現行Radeon vs GeForceで対決

 1月に入ってGPUレビューが本製品含め立て続けに3本も発生したため、いつものように新旧製品を交えた包括的な比較ができなかった。その代わりにRX 7000シリーズおよびRTX 40シリーズを対決させる、というスタイルで現状のRadeonとGeForceの力比べを実施する。具体的にはRadeonはRX 7800 XT~RX 7600まで、GeForceはRTX 4070 SUPER〜RTX 4060までの比較とする。

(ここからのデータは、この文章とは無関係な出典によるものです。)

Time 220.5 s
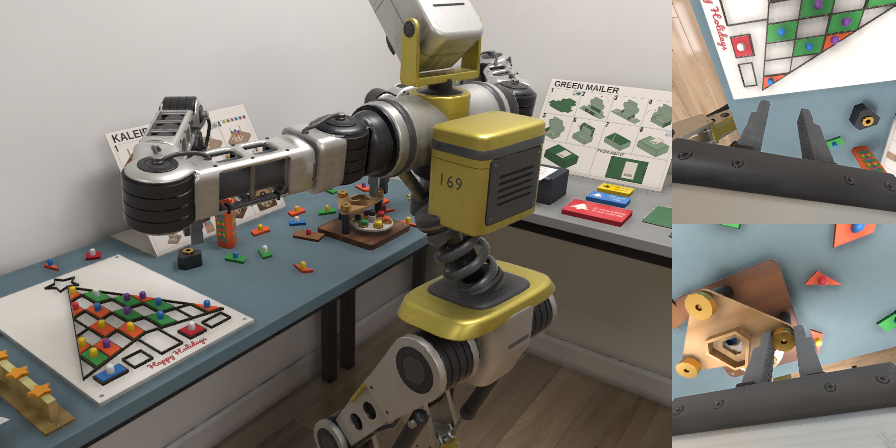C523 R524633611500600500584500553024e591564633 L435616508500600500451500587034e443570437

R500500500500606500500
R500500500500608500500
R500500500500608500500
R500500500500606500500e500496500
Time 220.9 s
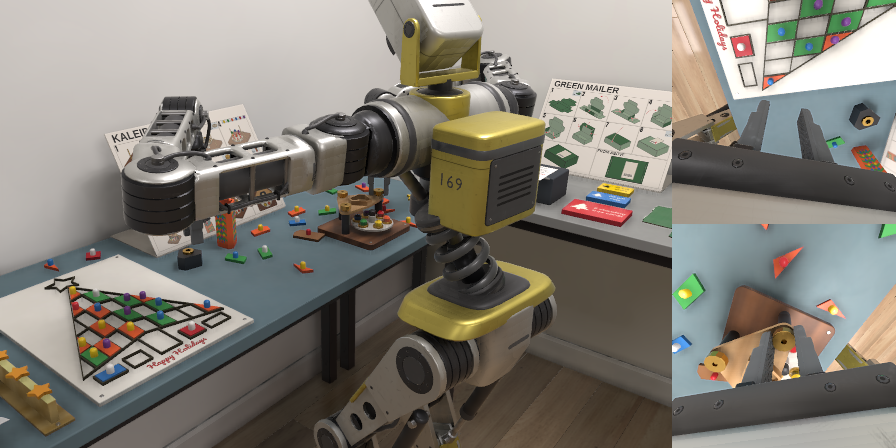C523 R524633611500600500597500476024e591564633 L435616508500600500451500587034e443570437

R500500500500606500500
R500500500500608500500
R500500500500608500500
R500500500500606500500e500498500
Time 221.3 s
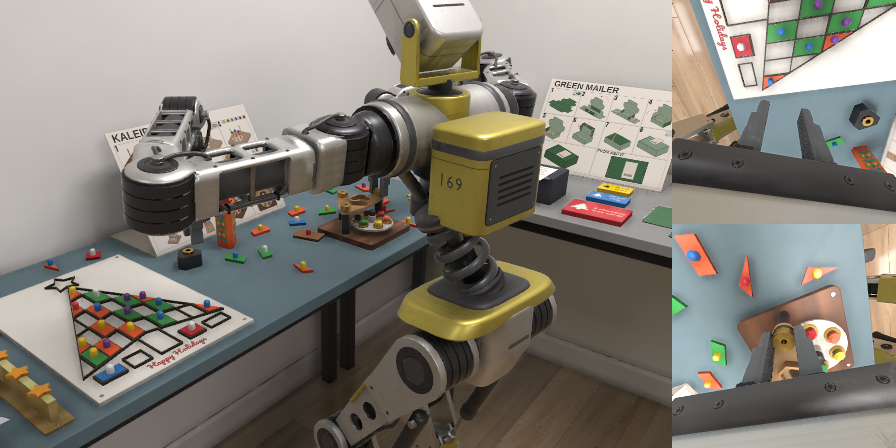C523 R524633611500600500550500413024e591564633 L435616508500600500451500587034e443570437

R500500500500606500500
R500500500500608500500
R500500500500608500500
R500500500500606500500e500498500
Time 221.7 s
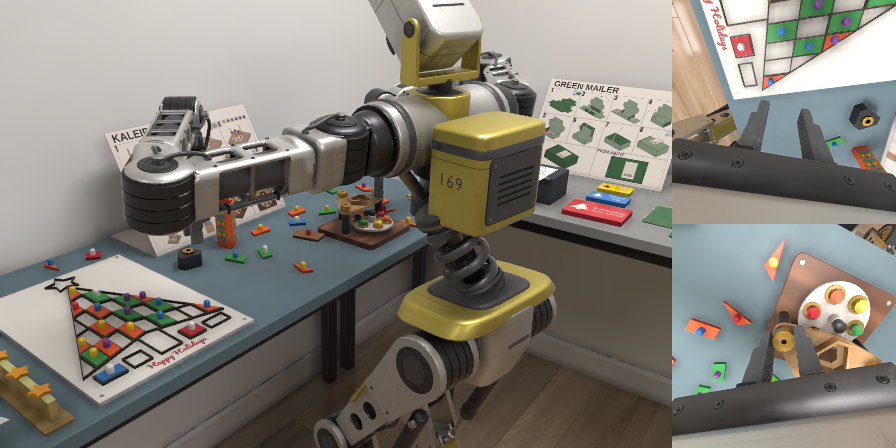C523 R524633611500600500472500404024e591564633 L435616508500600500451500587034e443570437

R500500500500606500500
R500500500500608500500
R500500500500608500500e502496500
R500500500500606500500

 今回の検証環境は以下の通りだ。GeForceや一部Radeonのデータは本稿掲出の1日前に公開されたRTX 4070 Ti SUPERレビューをそのまま継承することでRX 7600 XT 16GBとRTX 4060 Ti (16GB)という立ち位置が非常に近いGPUの比較もできるように配慮している。

 RTX 4060 Ti (16GB)はレイトレーシングの処理に強く、さらにDLSS FG(Frame Generation:フレーム生成)が使えるというメリットがあるが、RX 7600 XT 16GBはゲームの対応に関係せずフレーム生成が行えるAFMF(AMF Fluid Motion Frames)が利用できる。AFMFといえば新GeForceレビューで散々RTX 4070 SUPERやRTX 4070 Ti SUPERを蹴散らしてきた技術ではあるが、下位モデルでAFMFはどの程度有用なのだろうか?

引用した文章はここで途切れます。